When faced with the need for palliative or hospice care, more patients are choosing to die at home rather than in nursing homes and hospitals. It’s not only an issue of quality of life, but it can also be more budget friendly than spending your last days in a hospital. Medical care is not cheap – regardless of whether you have Medicare, Medicaid, or supplementally funded healthcare – and unfortunately, the cost of dying is only increasing.
An analysis by Arcadia Healthcare Solutions used the data claims from a private Medicaid insurance company from one state and analyzed the cost of dying based on billable medical procedures, and then further broke it down to where people chose to die. Not only is it more expensive to die in a hospital rather than at home – it’s seven times more expensive to be exact.

According to this analysis, in the last month of a patient’s life, most people either died in a hospital or at home with a substantial difference in the cost of dying in either place.
The data went on to detail that:
- 40% of people who died in the hospital incurred a cost of $32,379
- 42% who died at home at a cost of $4,760
- 7% of patients died with hospice care at a cost of $17,845
- 7% died in a nursing home at a cost of $21,221
- 5% of patients died in the ER at a cost of $7,969.

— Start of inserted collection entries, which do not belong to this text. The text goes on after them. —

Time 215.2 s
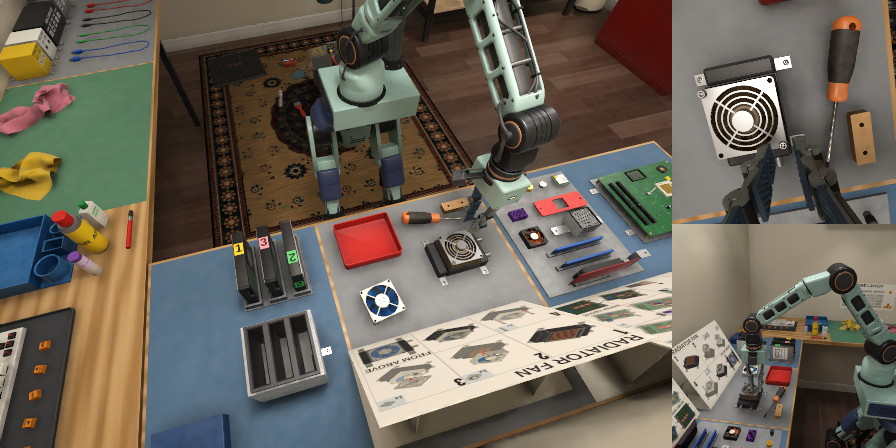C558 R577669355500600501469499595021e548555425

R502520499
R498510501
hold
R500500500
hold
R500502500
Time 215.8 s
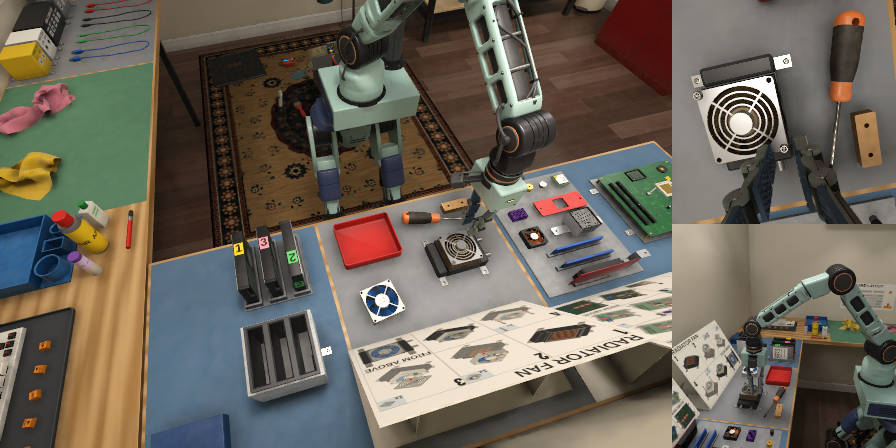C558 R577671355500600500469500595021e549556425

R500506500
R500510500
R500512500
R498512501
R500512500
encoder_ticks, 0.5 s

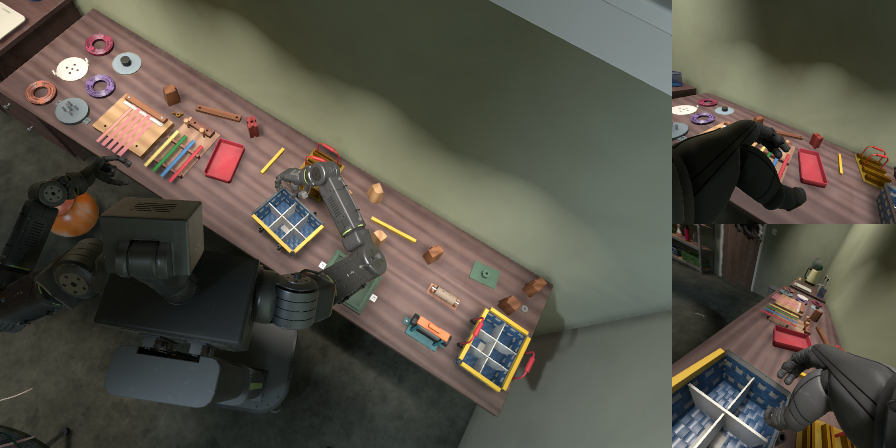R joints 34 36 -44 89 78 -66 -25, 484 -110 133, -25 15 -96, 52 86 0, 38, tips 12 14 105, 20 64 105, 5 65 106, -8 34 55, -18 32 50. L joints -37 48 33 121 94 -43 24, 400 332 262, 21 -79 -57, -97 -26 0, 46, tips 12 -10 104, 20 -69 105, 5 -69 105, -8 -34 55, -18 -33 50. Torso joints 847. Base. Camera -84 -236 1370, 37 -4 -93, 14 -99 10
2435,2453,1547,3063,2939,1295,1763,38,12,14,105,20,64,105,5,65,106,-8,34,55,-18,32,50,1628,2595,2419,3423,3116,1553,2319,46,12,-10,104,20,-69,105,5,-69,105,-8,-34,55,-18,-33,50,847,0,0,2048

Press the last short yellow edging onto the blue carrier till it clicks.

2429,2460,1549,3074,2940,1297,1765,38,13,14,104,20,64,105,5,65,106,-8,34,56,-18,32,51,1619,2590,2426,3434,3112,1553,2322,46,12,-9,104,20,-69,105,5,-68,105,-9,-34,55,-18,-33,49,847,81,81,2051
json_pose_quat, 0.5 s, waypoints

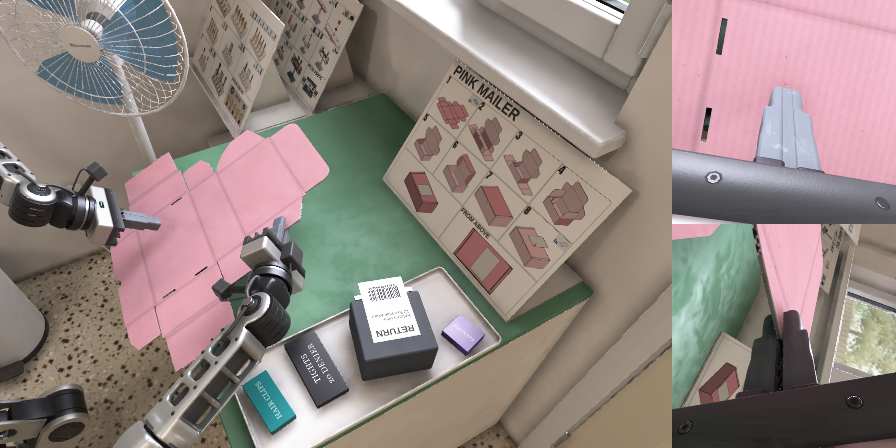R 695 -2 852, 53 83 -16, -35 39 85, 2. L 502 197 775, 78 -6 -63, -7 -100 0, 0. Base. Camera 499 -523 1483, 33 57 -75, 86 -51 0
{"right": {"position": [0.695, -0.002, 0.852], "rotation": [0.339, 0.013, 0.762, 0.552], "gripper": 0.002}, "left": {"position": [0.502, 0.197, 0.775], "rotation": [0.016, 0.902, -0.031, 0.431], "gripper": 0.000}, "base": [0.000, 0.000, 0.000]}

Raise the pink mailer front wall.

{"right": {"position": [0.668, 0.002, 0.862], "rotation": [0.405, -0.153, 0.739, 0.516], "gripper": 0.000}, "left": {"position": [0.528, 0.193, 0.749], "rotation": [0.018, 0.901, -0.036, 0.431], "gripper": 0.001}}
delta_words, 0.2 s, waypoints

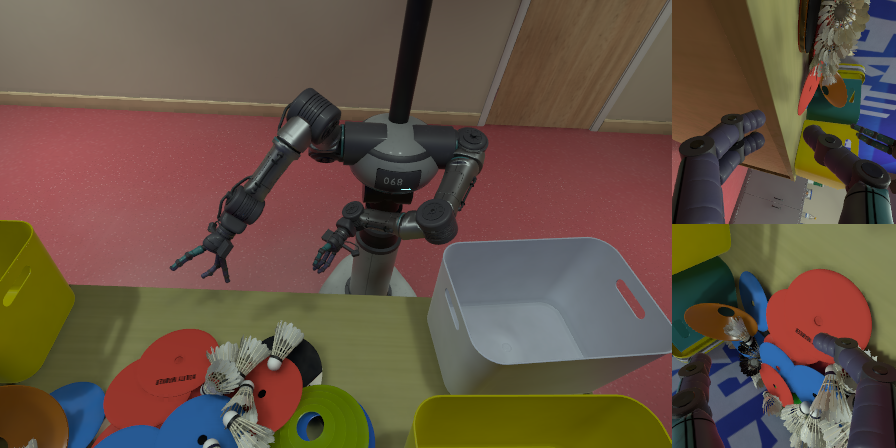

It’s not just the dollar amount that’s bringing attention to where people die, but also the quantity and quality of life that’s being received and experienced at each place. In a hospital setting, the patient is subject to expensive and invasive tests more than anywhere else, “in part because in the hospital they [the hospitals] get paid for it,” said Chief Medical Officer for Arcadia Healthcare Solutions, Dr. Rich Parker, in an interview with NPR on the expensive costs of hospital end of life care. According to the data that was analyzed, patients who died in hospitals were billed more and went through more tests than anywhere else.
Dr. Parker went on to state that “This intensity of services in the hospital shows a lot of suffering that is not probably in the end going to offer people more quality of life and may not offer them more quantity of life either.”
In a statement that is perhaps the most revelatory in the article, Dr. Parker stated that hospitals are designed to cure people who are ill rather than allow people to die peacefully.
It’s difficult when dealing with end-of-life care to choose what’s best for the individual patient. Hospitalization sometimes can’t be avoided in the last 30 days of life, in instances where pain or symptoms weren’t adequately met at home, and so it’s not uncommon for a patient to move between hospice and hospitalization; but it is the patient, first and foremost, who must be considered and who should have the ability to live out their remaining time with integrity and quality at an affordable cost, regardless of where they’re being treated.
Click here to learn more about who pays for hospice care.
Additional Links:
Dying In A Hospital Means More Procedures, Tests And Costs
NPR: “DYING IN A HOSPITAL MEANS MORE PROCEDURES, TESTS AND COSTS”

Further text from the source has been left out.